Rabu ini, The Fed memutuskan untuk menaikkan kembali suku bunga utamanya, namun pada saat yang sama memperingatkan akan adanya kemerosotan perekonomian di tahun baru. “Kami melihat perkembangan saat ini yang menunjukkan prospek ekonomi yang suram,” kata Powell. “Kami melihat tanda-tanda pengetatan,” katanya. Hal ini telah terjadi sejak bulan September. Sementara itu, Trump berpendapat bahwa suku bunga yang terlalu tinggi dapat menghambat perekonomian Amerika. Menurut Powell, pertimbangan politik tidak berperan dalam menentukan sikap kebijakan moneter. “Tidak ada yang akan menghentikan kita mengambil jalan yang benar,” katanya.

Trump telah mempolitisasi Federal Reserve

Bagi Trump, perkembangan ekonomi Amerika bahkan lebih penting dibandingkan para pendahulunya.
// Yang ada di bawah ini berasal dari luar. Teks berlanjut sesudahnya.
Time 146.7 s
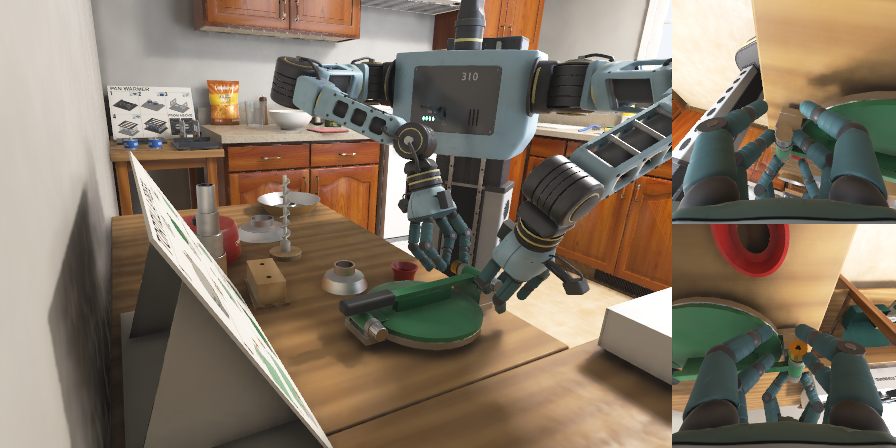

Sebagian besar kampanyenya berfokus pada perekonomian. Dia ingin “membuat negara ini hebat kembali”, sebagaimana slogan pemilunya. Janjinya kepada warga negara: perekonomian yang berkembang, lapangan kerja untuk orang Amerika dan “America First.” Untuk mempengaruhi pasar sesuai dengan idenya sendiri, Trump telah berulang kali mengeluarkan peringatan.

Keputusan Powell tidak sesuai dengan gagasan Trump. Berbeda dengan lawan-lawannya di kabinetnya atau di Gedung Putih, Trump tidak bisa begitu saja memecat kepala bank sentral berdasarkan undang-undang. Jadi Powell dan Trump harus saling berhadapan dalam jangka waktu yang lama. Dan sekarang Trump telah mempolitisasi The Fed dengan memberikan nasihat publik mengenai suatu keputusan. Hal ini tidak lazim di kalangan pendahulunya. “Jadi keputusan Powell dan gubernur Fed lainnya bersifat politis,” kata Markus Demary, pakar kebijakan moneter dan ekonomi pasar keuangan di IW Cologne, dalam wawancara dengan Business Insider. “Mempertahankan atau menaikkan suku bunga sama saja dengan mengikuti atau menentang Trump. Untuk menandakan independensinya, The Fed harus melakukan kontradiksi – dan menaikkan suku bunga.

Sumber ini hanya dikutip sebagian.